Cuentos romanos by Alberto Moravia

Cuentos romanos by Alberto Moravia

autor:Alberto Moravia [Moravia, Alberto]
La lengua: spa
Format: epub
Tags: Relato, Realista
editor: ePubLibre
publicado: 1954-01-01T00:00:00+00:00


La amistad

MARIAROSA es un nombre doble, y la mujer que llevaba este nombre era doble también, tanto en lo físico como en lo moral. Tenía una carota blanca y roja, ancha como una luna llena, desproporcionada con su cuerpo, que era normal; hacía pensar en esas rosas que se llaman «repollos» precisamente porque son tupidas y gruesas como repollos, y, en suma, al verla se pensaba que con una cara así se podrían hacer fácilmente dos. Esta carota suya, además, estaba siempre plácida, sonriente, seráfica, todo lo contrario de su carácter, que, como advertí a mi costa, era endiablado, en cambio. Y por eso he dicho que era doble también en lo moral.

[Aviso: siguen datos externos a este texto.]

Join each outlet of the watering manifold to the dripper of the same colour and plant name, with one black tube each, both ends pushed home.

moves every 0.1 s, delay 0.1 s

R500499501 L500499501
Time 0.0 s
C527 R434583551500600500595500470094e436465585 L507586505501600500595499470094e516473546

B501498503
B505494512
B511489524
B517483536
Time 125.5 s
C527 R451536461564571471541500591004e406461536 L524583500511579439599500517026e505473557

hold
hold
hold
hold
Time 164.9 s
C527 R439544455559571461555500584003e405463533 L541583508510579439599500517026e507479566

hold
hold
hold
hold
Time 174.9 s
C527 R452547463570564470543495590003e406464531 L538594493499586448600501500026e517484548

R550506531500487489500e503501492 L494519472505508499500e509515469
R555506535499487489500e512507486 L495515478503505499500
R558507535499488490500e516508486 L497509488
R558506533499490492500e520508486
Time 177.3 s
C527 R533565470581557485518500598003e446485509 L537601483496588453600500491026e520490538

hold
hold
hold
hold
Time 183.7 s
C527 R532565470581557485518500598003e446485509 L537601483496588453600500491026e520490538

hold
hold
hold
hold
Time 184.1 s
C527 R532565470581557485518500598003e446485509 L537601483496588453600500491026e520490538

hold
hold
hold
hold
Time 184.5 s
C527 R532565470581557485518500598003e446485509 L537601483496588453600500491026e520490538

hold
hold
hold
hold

Le había hecho la corte de todas las maneras; primero, respetuosa, galante, insinuante; luego, al ver que no me hacía caso, había probado a ser más entrometido y agresivo, esperándola en medio de la escalera, en el rellano más oscuro, intentando besarla a la fuerza; me había ganado algunos empujones y, para acabar, un bofetón. Entonces había pensado en hacerme el desdeñoso, el ofendido, en no saludarla, en volverme hacia otro lado cuando la encontraba; peor, parecía como si yo no existiera para ella. Por último me había puesto implorante, le había suplicado, incluso llegué a rogarle que me quisiera con lágrimas en los ojos: nada. Y si al menos me hubiera desanimado por completo, para siempre; pero, maligna, precisamente cuando iba a mandarla al diablo me volvía a atrapar con una frase, una mirada, un gesto. Posteriormente he comprendido que, para una mujer, los pretendientes son como los collares y los brazaletes: adornos de los que, si puede, prefiere no deshacerse. Pero entonces, ante aquella mirada o aquel gesto, pensaba: «Sin embargo, bajo todo esto hay algo… Volvamos a intentarlo». De pronto me enteré de que aquella coqueta se había prometido con mi mejor amigo, Attilio. Me dio rabia por muchos motivos: ante todo, porque me la había jugado ante mis narices, sin decirme nada, y, además, porque a Attilio se lo había presentado yo; y así, sin saberlo, les había tenido la vela.

Pero soy un buen amigo y, para mí, la amistad es ante todo. Había querido a Mariarosa; pero desde el momento en que se había convertido en la novia de Attilio era sagrada para mí. Ella habría querido, quizás, continuar hostigándome; pero yo se lo hice entender de todas las maneras y, por fin, un día, se lo dije claramente:

—Tú eres una mujer y no entiendes la amistad… Pero tú, desde que te has puesto con Attilio, para mí es como si no existieras… Ni te veo, ni te oigo… ¿Entendido?

De momento pareció darme la razón. Pero como continuaba coqueteando decidí no volverla a ver y cumplí mi palabra. Supe después que se habían casado y se habían ido a vivir con la hermana de ella, que era enfermera. Y que Attilio, que solía estar sin trabajo nueve días de cada diez, había encontrado un puesto de cargador en una empresa de transportes. Mariarosa, en cambio, trabajaba como antes, de planchadora, pero a jornal.